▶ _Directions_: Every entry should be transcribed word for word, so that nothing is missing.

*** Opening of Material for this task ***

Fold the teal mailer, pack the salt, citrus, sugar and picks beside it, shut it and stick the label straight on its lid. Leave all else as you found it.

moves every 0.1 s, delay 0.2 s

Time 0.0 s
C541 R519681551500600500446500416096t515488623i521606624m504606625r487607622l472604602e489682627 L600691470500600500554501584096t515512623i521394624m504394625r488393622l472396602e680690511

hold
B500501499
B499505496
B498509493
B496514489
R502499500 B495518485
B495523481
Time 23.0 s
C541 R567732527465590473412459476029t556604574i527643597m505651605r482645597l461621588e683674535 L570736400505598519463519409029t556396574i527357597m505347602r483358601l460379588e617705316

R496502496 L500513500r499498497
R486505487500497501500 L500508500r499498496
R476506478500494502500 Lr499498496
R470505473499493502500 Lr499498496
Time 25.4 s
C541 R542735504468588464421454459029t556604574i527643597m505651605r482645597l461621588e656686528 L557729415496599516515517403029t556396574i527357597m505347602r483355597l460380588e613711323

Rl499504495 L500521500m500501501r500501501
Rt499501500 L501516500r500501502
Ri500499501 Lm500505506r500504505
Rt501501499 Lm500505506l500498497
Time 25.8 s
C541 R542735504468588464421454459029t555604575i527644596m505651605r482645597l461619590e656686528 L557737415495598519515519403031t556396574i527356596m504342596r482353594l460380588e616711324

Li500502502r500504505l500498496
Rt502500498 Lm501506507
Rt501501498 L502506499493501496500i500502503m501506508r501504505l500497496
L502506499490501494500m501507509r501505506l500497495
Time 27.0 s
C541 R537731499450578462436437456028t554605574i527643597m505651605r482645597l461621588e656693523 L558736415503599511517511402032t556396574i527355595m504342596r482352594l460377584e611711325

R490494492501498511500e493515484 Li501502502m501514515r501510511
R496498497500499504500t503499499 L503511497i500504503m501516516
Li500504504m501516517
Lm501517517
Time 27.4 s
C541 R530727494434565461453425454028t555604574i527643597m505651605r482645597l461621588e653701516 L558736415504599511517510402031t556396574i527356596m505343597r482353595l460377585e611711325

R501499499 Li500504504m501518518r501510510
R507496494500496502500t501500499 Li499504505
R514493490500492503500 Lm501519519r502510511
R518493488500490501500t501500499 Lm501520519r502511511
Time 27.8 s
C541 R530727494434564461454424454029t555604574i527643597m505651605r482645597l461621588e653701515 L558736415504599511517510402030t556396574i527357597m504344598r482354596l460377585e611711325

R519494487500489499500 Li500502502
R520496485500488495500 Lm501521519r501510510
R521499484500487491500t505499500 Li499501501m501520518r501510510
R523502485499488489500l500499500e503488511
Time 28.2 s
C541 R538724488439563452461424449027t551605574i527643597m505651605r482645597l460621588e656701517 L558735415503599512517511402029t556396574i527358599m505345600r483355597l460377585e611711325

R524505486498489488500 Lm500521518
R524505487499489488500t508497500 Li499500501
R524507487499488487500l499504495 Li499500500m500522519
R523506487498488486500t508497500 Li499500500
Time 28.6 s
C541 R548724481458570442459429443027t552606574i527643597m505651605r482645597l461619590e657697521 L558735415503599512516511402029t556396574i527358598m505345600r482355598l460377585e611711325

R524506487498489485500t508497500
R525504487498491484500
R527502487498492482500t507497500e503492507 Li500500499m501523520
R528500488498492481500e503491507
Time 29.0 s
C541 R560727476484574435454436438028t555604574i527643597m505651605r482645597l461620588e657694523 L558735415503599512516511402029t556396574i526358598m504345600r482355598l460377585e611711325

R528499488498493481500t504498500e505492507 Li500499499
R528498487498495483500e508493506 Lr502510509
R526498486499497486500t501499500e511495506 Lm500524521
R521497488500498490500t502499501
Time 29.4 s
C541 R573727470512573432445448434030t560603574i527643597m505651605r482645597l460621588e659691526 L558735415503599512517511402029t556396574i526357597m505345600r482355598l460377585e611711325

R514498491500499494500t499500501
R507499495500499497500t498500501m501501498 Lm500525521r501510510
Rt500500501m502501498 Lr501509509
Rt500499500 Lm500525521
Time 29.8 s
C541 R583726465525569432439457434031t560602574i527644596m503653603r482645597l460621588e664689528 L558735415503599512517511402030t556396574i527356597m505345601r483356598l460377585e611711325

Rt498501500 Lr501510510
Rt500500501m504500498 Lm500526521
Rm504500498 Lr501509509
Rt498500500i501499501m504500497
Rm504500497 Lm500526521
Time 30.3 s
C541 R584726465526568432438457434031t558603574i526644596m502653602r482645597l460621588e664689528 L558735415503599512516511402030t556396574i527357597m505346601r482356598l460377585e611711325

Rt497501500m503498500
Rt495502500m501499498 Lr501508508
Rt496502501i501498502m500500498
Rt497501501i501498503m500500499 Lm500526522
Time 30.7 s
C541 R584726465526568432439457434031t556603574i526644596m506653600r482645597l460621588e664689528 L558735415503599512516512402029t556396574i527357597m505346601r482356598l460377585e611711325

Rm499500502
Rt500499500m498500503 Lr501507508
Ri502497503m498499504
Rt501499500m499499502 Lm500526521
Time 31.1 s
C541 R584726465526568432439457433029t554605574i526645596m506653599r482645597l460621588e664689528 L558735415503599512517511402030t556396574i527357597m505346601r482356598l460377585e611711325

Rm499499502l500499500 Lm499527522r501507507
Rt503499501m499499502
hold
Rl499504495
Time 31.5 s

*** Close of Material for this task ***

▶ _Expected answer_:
Fold the teal mailer, pack the salt, citrus, sugar and picks beside it, shut it and stick the label straight on its lid. Leave all else as you found it.

moves every 0.1 s, delay 0.2 s

Time 0.0 s
C541 R519681551500600500446500416096t515488623i521606624m504606625r487607622l472604602e489682627 L600691470500600500554501584096t515512623i521394624m504394625r488393622l472396602e680690511

hold
B500501499
B499505496
B498509493
B496514489
R502499500 B495518485
B495523481
Time 23.0 s
C541 R567732527465590473412459476029t556604574i527643597m505651605r482645597l461621588e683674535 L570736400505598519463519409029t556396574i527357597m505347602r483358601l460379588e617705316

R496502496 L500513500r499498497
R486505487500497501500 L500508500r499498496
R476506478500494502500 Lr499498496
R470505473499493502500 Lr499498496
Time 25.4 s
C541 R542735504468588464421454459029t556604574i527643597m505651605r482645597l461621588e656686528 L557729415496599516515517403029t556396574i527357597m505347602r483355597l460380588e613711323

Rl499504495 L500521500m500501501r500501501
Rt499501500 L501516500r500501502
Ri500499501 Lm500505506r500504505
Rt501501499 Lm500505506l500498497
Time 25.8 s
C541 R542735504468588464421454459029t555604575i527644596m505651605r482645597l461619590e656686528 L557737415495598519515519403031t556396574i527356596m504342596r482353594l460380588e616711324

Li500502502r500504505l500498496
Rt502500498 Lm501506507
Rt501501498 L502506499493501496500i500502503m501506508r501504505l500497496
L502506499490501494500m501507509r501505506l500497495
Time 27.0 s
C541 R537731499450578462436437456028t554605574i527643597m505651605r482645597l461621588e656693523 L558736415503599511517511402032t556396574i527355595m504342596r482352594l460377584e611711325

R490494492501498511500e493515484 Li501502502m501514515r501510511
R496498497500499504500t503499499 L503511497i500504503m501516516
Li500504504m501516517
Lm501517517
Time 27.4 s
C541 R530727494434565461453425454028t555604574i527643597m505651605r482645597l461621588e653701516 L558736415504599511517510402031t556396574i527356596m505343597r482353595l460377585e611711325

R501499499 Li500504504m501518518r501510510
R507496494500496502500t501500499 Li499504505
R514493490500492503500 Lm501519519r502510511
R518493488500490501500t501500499 Lm501520519r502511511
Time 27.8 s
C541 R530727494434564461454424454029t555604574i527643597m505651605r482645597l461621588e653701515 L558736415504599511517510402030t556396574i527357597m504344598r482354596l460377585e611711325

R519494487500489499500 Li500502502
R520496485500488495500 Lm501521519r501510510
R521499484500487491500t505499500 Li499501501m501520518r501510510
R523502485499488489500l500499500e503488511
Time 28.2 s
C541 R538724488439563452461424449027t551605574i527643597m505651605r482645597l460621588e656701517 L558735415503599512517511402029t556396574i527358599m505345600r483355597l460377585e611711325

R524505486498489488500 Lm500521518
R524505487499489488500t508497500 Li499500501
R524507487499488487500l499504495 Li499500500m500522519
R523506487498488486500t508497500 Li499500500
Time 28.6 s
C541 R548724481458570442459429443027t552606574i527643597m505651605r482645597l461619590e657697521 L558735415503599512516511402029t556396574i527358598m505345600r482355598l460377585e611711325

R524506487498489485500t508497500
R525504487498491484500
R527502487498492482500t507497500e503492507 Li500500499m501523520
R528500488498492481500e503491507
Time 29.0 s
C541 R560727476484574435454436438028t555604574i527643597m505651605r482645597l461620588e657694523 L558735415503599512516511402029t556396574i526358598m504345600r482355598l460377585e611711325

R528499488498493481500t504498500e505492507 Li500499499
R528498487498495483500e508493506 Lr502510509
R526498486499497486500t501499500e511495506 Lm500524521
R521497488500498490500t502499501
Time 29.4 s
C541 R573727470512573432445448434030t560603574i527643597m505651605r482645597l460621588e659691526 L558735415503599512517511402029t556396574i526357597m505345600r482355598l460377585e611711325

R514498491500499494500t499500501
R507499495500499497500t498500501m501501498 Lm500525521r501510510
Rt500500501m502501498 Lr501509509
Rt500499500 Lm500525521
Time 29.8 s
C541 R583726465525569432439457434031t560602574i527644596m503653603r482645597l460621588e664689528 L558735415503599512517511402030t556396574i527356597m505345601r483356598l460377585e611711325

Rt498501500 Lr501510510
Rt500500501m504500498 Lm500526521
Rm504500498 Lr501509509
Rt498500500i501499501m504500497
Rm504500497 Lm500526521
Time 30.3 s
C541 R584726465526568432438457434031t558603574i526644596m502653602r482645597l460621588e664689528 L558735415503599512516511402030t556396574i527357597m505346601r482356598l460377585e611711325

Rt497501500m503498500
Rt495502500m501499498 Lr501508508
Rt496502501i501498502m500500498
Rt497501501i501498503m500500499 Lm500526522
Time 30.7 s
C541 R584726465526568432439457434031t556603574i526644596m506653600r482645597l460621588e664689528 L558735415503599512516512402029t556396574i527357597m505346601r482356598l460377585e611711325

Rm499500502
Rt500499500m498500503 Lr501507508
Ri502497503m498499504
Rt501499500m499499502 Lm500526521
Time 31.1 s
C541 R584726465526568432439457433029t554605574i526645596m506653599r482645597l460621588e664689528 L558735415503599512517511402030t556396574i527357597m505346601r482356598l460377585e611711325

Rm499499502l500499500 Lm499527522r501507507
Rt503499501m499499502
hold
Rl499504495
Time 31.5 s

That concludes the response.